Not because I’ve stopped believing—but because I’m exhausted from trying to keep it all together: faith, family, work, and everything in between. It’s like I’m stuck in this cycle of striving, digging myself into a hole that feels harder and harder to climb out of. I keep looking for change to bring peace, comfort—whatever “next” might fix the ache. I’ve crafted my escape plans, convinced that if I can just tweak one more thing, I’ll finally feel better.

It’s like I’m stuck in this cycle of striving, digging myself into a hole that feels harder and harder to climb out of.

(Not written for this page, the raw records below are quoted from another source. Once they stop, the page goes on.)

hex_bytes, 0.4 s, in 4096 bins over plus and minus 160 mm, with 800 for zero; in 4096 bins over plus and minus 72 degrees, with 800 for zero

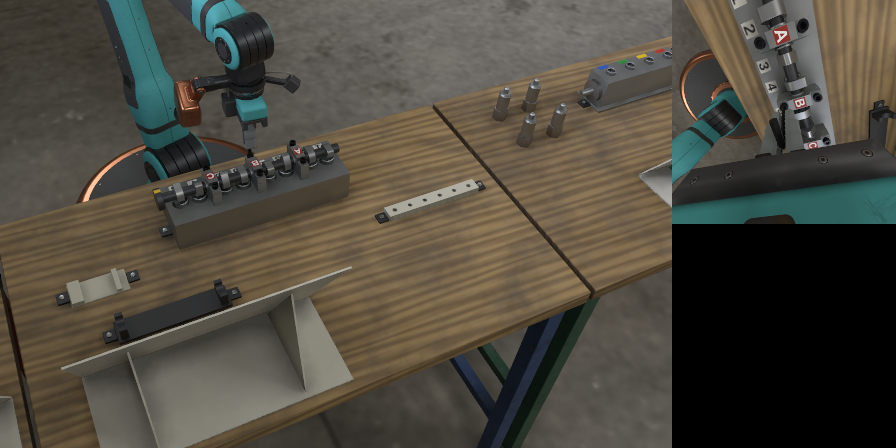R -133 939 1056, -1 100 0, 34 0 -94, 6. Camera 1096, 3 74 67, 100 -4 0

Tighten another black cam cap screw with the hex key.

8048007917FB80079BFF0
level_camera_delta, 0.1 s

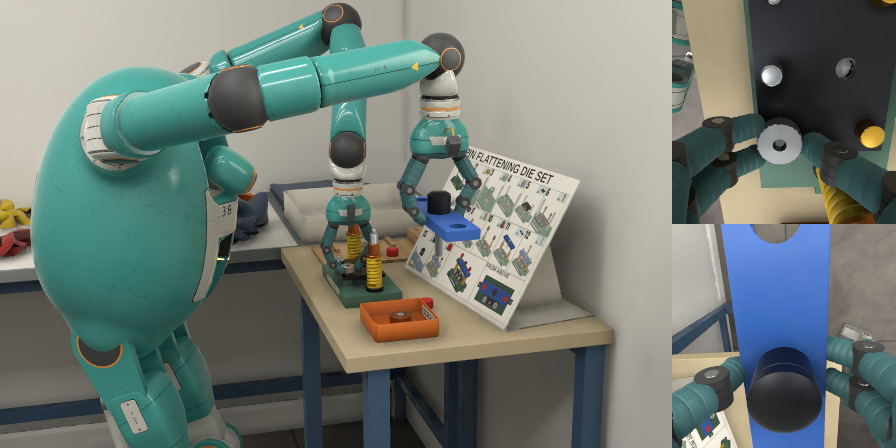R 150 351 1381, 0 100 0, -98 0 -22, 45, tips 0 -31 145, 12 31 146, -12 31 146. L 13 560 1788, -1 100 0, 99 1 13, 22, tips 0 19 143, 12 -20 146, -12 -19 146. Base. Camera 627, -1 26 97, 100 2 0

But none of them seem to work. And in the quiet that follows each failed attempt, I’m reminded: striving and perfection are not the keys to God’s grace.

As someone who was raised in church and then stepped fully into ministry, I’ve grown used to measuring my worth by my output. Faithfulness became a checklist instead of a posture. And that’s why I’m tired. But oh, how grateful I am that this is not how it has to be.

I know I’m not alone. So many of us look around and see everything that needs fixing. Recently, we moved into a new home, a place that once felt perfect the moment we walked through it. Six months later, I catch myself obsessing over every little thing I’d like to change. And of course, it all feels like it needs to happen right now. That mindset has bled into my whole life. I have what I once prayed for—a loving husband, sweet (and sometimes wild) kids, a quiet neighborhood. I have the answered prayers. And yet, I still wrestle with the feeling that it could all be just a little better—if only I tried harder.

I have what I once prayed for—a loving husband, sweet (and sometimes wild) kids, a quiet neighborhood. I have the answered prayers. And yet, I still wrestle with the feeling that it could all be just a little better—if only I tried harder.

But then I remember Jesus’ invitation: “Come to me, all who labor and are heavy laden, and I will give you rest.” — Matthew 11:28 Not more effort. Not more perfection. Rest. A pastor recently said something that stopped me in my tracks: “You are faithful.” I was genuinely surprised. How could that be? Hadn’t I been dropping the ball, falling short, falling behind? And yet—he was right. I have been faithful. Not perfect, but present. Not always put together, but committed.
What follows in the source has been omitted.